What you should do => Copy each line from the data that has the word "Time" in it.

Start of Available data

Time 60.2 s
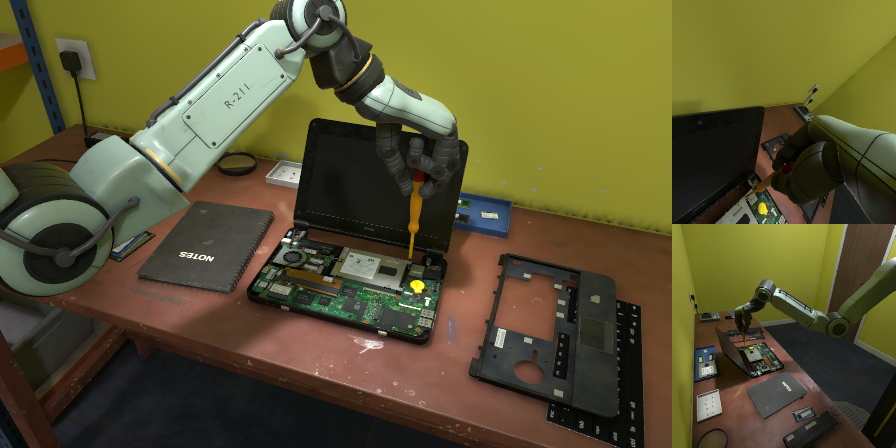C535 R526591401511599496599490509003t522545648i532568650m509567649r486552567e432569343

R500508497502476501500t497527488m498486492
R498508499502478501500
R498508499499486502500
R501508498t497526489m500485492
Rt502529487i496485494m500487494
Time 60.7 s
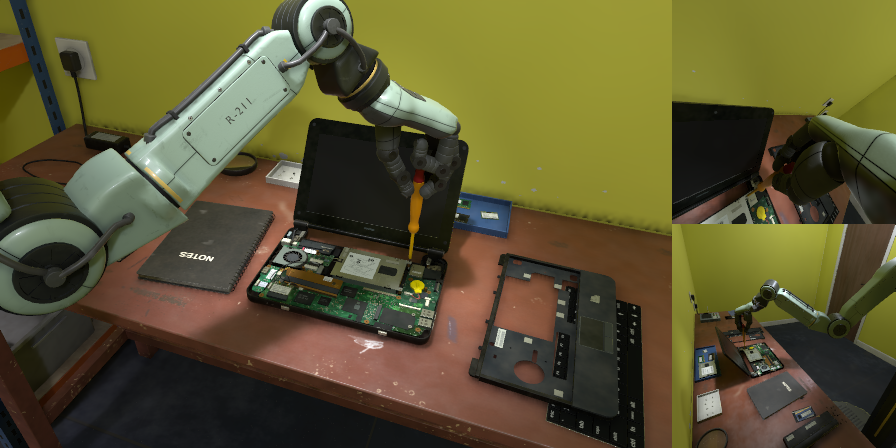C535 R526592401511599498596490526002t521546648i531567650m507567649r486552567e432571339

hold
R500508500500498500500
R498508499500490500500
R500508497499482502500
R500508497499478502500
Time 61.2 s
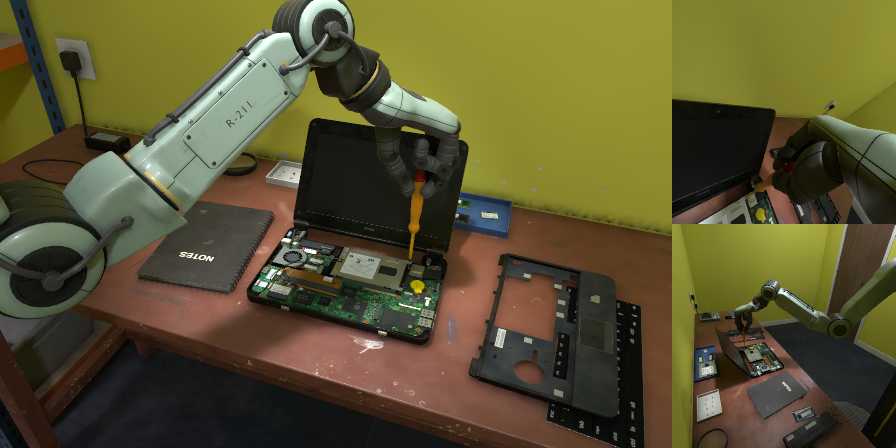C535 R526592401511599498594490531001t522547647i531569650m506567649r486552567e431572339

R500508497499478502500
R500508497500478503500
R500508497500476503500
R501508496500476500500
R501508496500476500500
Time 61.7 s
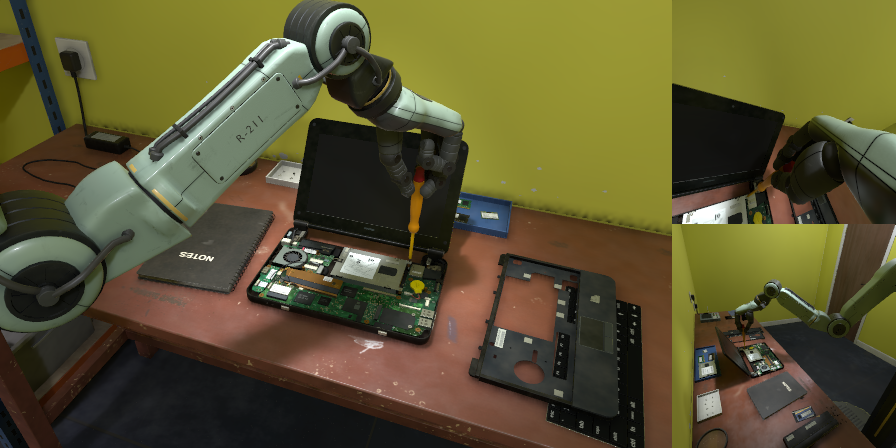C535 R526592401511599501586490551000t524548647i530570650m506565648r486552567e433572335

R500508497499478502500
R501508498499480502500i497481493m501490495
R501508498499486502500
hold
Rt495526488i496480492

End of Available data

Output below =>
Time 60.2 s
Time 60.7 s
Time 61.2 s
Time 61.7 s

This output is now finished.